Traditional breeding relies on field trials placed in a limited number of locations. Those sites shape which environments are sampled and which traits are selected, but breeders rarely know whether their testing network truly reflects the range of conditions their crops will face.
This framework provides a way to compare field trial data, allowing researchers to see whether a location, year, or management practice is revealing a meaningful genetic difference. In this way, the model becomes not just a tool for analysis, but a guide for decision-making.
This is where artificial intelligence moves beyond simply processing data.

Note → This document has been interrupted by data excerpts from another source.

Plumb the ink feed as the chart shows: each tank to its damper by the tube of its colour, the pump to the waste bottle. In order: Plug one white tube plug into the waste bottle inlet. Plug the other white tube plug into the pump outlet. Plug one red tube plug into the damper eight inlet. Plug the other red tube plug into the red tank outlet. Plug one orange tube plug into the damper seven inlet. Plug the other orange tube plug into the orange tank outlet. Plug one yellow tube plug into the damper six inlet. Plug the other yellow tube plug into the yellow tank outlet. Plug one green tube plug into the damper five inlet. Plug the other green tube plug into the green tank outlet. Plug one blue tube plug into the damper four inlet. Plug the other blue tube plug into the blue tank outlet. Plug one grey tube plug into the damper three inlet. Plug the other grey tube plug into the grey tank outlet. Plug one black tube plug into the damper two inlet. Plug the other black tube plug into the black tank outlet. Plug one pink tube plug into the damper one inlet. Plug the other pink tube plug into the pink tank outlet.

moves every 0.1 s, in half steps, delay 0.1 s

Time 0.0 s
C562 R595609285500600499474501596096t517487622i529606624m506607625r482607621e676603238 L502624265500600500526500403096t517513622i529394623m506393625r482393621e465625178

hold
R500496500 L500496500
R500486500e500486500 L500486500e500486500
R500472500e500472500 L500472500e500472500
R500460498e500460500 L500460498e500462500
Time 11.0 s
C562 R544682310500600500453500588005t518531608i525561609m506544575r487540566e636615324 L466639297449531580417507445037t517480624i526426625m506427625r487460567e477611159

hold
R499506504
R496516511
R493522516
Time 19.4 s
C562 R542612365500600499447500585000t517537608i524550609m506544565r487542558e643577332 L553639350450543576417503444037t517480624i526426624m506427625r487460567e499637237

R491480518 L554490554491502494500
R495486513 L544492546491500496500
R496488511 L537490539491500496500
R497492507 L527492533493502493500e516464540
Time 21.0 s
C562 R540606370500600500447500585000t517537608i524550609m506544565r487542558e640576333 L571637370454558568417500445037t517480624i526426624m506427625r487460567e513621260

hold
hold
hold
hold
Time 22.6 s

“Building on a legacy of research and learnings from the maize industry, sorghum breeders can use AI to define plant attributes that improve drought tolerance, design experiments to evaluate germplasm, identify genes, and make more informed selections,” said Dr. Charlie Messina.
Rather than replacing human judgment, the system acts as a decision-support tool as it links genetics, management, and environment. It can also be used to evaluate cropping systems through the lens of long-term risk.
“This kind of infrastructure can essentially act like a risk analyst,” Singh said, “helping us understand where corn performs better, where sorghum might be the stronger option, and where there’s an opportunity to develop products that can transition between the two.” Focusing on stability over time is essential as climate uncertainty increases and water becomes a more limiting resource.
Looking Ahead
While sorghum is the focus of this study, the framework is designed to extend to other crops and regions. Instead of improving crops one generation at a time, this work points to a new strategy: first define what is physiologically possible, then design breeding pathways that move toward that future. One that may be essential as agriculture faces climate uncertainty, water scarcity, and rising global demand.
The approach is already being expanded through broader collaborative efforts that connect public research with industry and global development programs. Supported through the Climate Resilient Crops Innovation Lab (CRCIL) and partners including Corteva Agriscience and the US Department of State, the same tools are now being adapted for use in breeding programs globally.
“CRCIL helps move climate-resilient crop research from the laboratory into real-world impact by supporting tools that allow breeders to test ideas virtually and make better decisions for water-limited environments,” said Dr. Jared Crain, associate director of the CRCIL, a US Department of State–funded research program focused on developing climate-resilient cereal crops.
Postdoctoral researchers Drs. Sam Ipniyomi, Gustavo Visentini, and Juan Panelo are working to help translate these methods for both US industry breeding programs and smallholder-focused systems in Africa to show how the same science can serve very different agricultural contexts.
“When AI is used ethically, responsibly, and with clarity of purpose, its benefits can extend far beyond any single crop or region,” stated Messina.